The chemical evolution of galaxies with a variable IGIMF

TL;DR

This paper develops an analytical model for galaxy chemical evolution incorporating a variable IGIMF that depends on SFR and metallicity, naturally reproducing the mass-metallicity relation with less outflow than previous models.

Contribution

It introduces a non-linear analytical theory of galaxy chemical evolution with a variable IGIMF, accounting for SFR and metallicity dependence, improving agreement with observed mass-metallicity relations.

Findings

Mass-metallicity relation emerges naturally from the model.

Gas inflows and outflows are essential to match observations.

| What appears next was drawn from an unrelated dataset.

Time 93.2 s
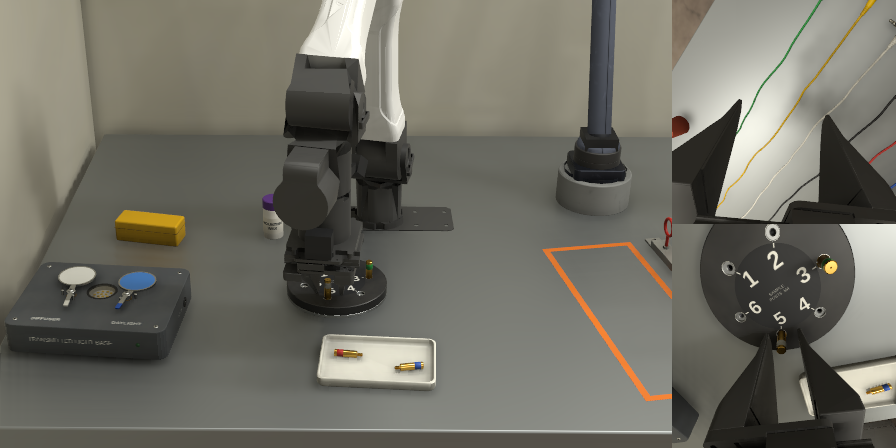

Outflow rates are smaller than in models with invariant IMFs.

Abstract

Standard analytical chemical evolution modelling of galaxies has been assuming the stellar initial mass function (IMF) to be invariant and fully sampled allowing fractions of massive stars to contribute even in dwarf galaxies with very low star formation rates (SFRs). Recent observations show the integrated galactic initial mass function (IGIMF) of stars, i.e. the galaxy-wide IMF, to become systematically top-heavy with increasing SFR. This has been predicted by the IGIMF theory, which is here used to develop the analytical theory of the chemical evolution of galaxies. This theory is non-linear and requires the iterative solution of implicit integral equations due to the dependence of the IGIMF on the metallicity and on the SFR. It is shown that the mass-metallicity relation of galaxies emerges naturally, although at low masses the theoretical predictions overestimate the observations by 0.3--0.4 dex. A good agreement with the observation can be obtained only if gas flows are taken into account. In particular, we are able to reproduce the mass--metallicity relation observed by Lee et al. (2006) with modest amounts of infall and with an outflow rate which decreases as a function of the galactic mass. The outflow rates required to fit the data are considerably smaller than required in models with invariant IMFs.